12 minute read

PERSPECTIVES ON OLEN BRYANT

THE EDGES OF ZEN

BY NED CROUCH

There are times, while you are driving your car through life, that you notice certain markers along the way. Markers that you just glance at in passing, as you travel down well-remembered highways. They are measurements of the trip, recalling bits of memory of having passed them before. For the most part, there is comfort in remembering.

One of the first journeys I took down a now long-traveled highway was in 1967, in a VW bug loaded with a stereo, my raggedy chic clothes (flare jeans with a paisley chevron at each heel), some books, a Texaco gas card and a small fired clay sculpture. I was headed north, out of Nashville, to a small college situated in Clarksville, Tennessee. The car, books, clothes and gas card are of little importance – the piece of sculpture is another story.

Seven dollars comes hard to someone sacking groceries after school in the early 1960s. It was three hours of snapping open hard brown paper sacks, double-bagging and dragging a loaded cart through snow in an unplowed lot.

Seven dollars was hard-won money, and choices on how to spend it were carefully plotted. I never had the nerve to tell my friends that I spent my seven dollars on a small ceramic figure, picked off the shelf from a line of other small pieces made by a sculptor at the Nashville Artist Guild. That brave purchase and its maker remain significant markers in my life and experience as an artist, and as a person. In a curious and roundabout way, they formed the route leading to this time and place.

Olen Bryant Untitled (actual size)

Olen Bryant Untitled (actual size)

Ceramic, ca. 1960s Courtesy of Ned Crouch

That little ceramic figure by Olen Bryant has traveled with me from my room on Sneed Avenue in Nashville, out into the adult world, residing with me wherever I went.

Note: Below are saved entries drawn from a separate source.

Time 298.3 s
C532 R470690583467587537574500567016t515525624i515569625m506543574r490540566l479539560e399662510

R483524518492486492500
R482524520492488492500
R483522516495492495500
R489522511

I can put my hands on it at this very moment.

Growing up the child of artist parents, it seemed obvious that I should advance my interests and tend the “natural talent” I was told I possessed. I followed artist Olen Bryant to Austin Peay State University, where he was chairing the sculpture and ceramics department. In the early 1970s, at Olen's urging and armed with his kind letter of recommendation, I found myself within the walls of the legendary Cranbrook Academy of Art in Bloomfield Hills, Michigan with an MFA degree in my sights. Michael Hall, chair of the sculpture department there, proclaimed wryly as I entered his studio for an interview, “So, you are Crouch... from Olen Bryant U.”

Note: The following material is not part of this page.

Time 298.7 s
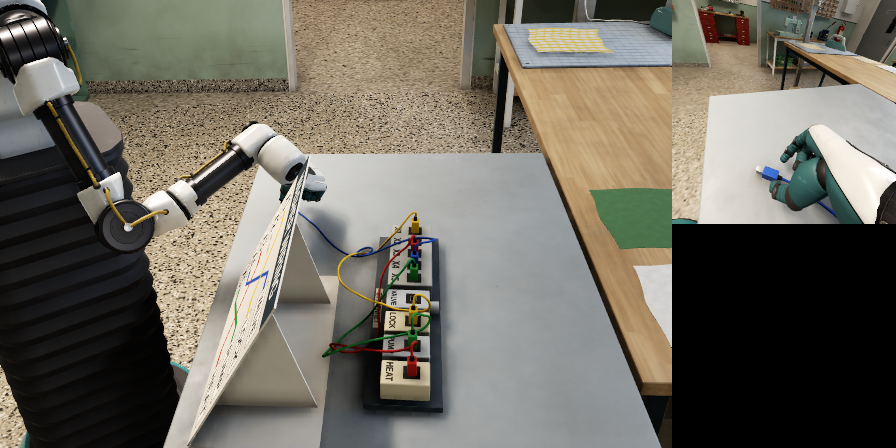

I survived. And as the end of my twoyear stint neared, the future loomed close. Gas lines, a dear and fragile job market and uncertain opportunities met our graduation. One day, I picked up the phone to hear Olen, back in Clarksville, inquiring in his soft, direct, but languished manner, if “someone” (meaning me) would be interested in returning to, as he put it, “get some teaching experience under my wings.”

Tennessee Crafts Fair at Centennial Park, 1975

Tennessee Crafts Fair at Centennial Park, 1975

Courtesy of the Tennessee State Library & Archives Olen Littleton Bryant Papers, Box 4, Folder 26

The ensuing years have led us through what time is: a labyrinth of experiences and chance opportunities. Now, I find myself in a position to focus on the celebration of a consummate educator, mentor, humanitarian and artist of the first order. Olen Bryant was one of the most unassuming, self-effacing, yet influential and creative spirits to ever call Tennessee home.

Thanks to dear Olen, who started out making clay babies from creek mud and found himself catapulted into the framework of a larger national consciousness, now and again testing the edges of Zen with a mallet and chisel.

ON THE CREST OF CHANGE

BY PHILANCY HOLDER

Practicing sculptors in the post-World War II American South were few, particularly abstractionists like Olen Bryant. The European shift toward abstract and non-objective art had gone largely unobserved by those distant from New York, leaving a public with little appreciation for any art that departed from the accepted realistic style. It took time for ideas to travel and root. Only the truly dedicated, like Olen, persevered in the face of such resistance.

Most artists chose large urban areas in which to work, enabling them to find creative stimulation in the proximity of like-minded artists and support for their work through galleries and patrons. Those who preferred to settle in smaller cities and rural areas found their career paths lonelier. To some, the resulting solitude offered time for experimentation unhampered by expectations of the public or the art market.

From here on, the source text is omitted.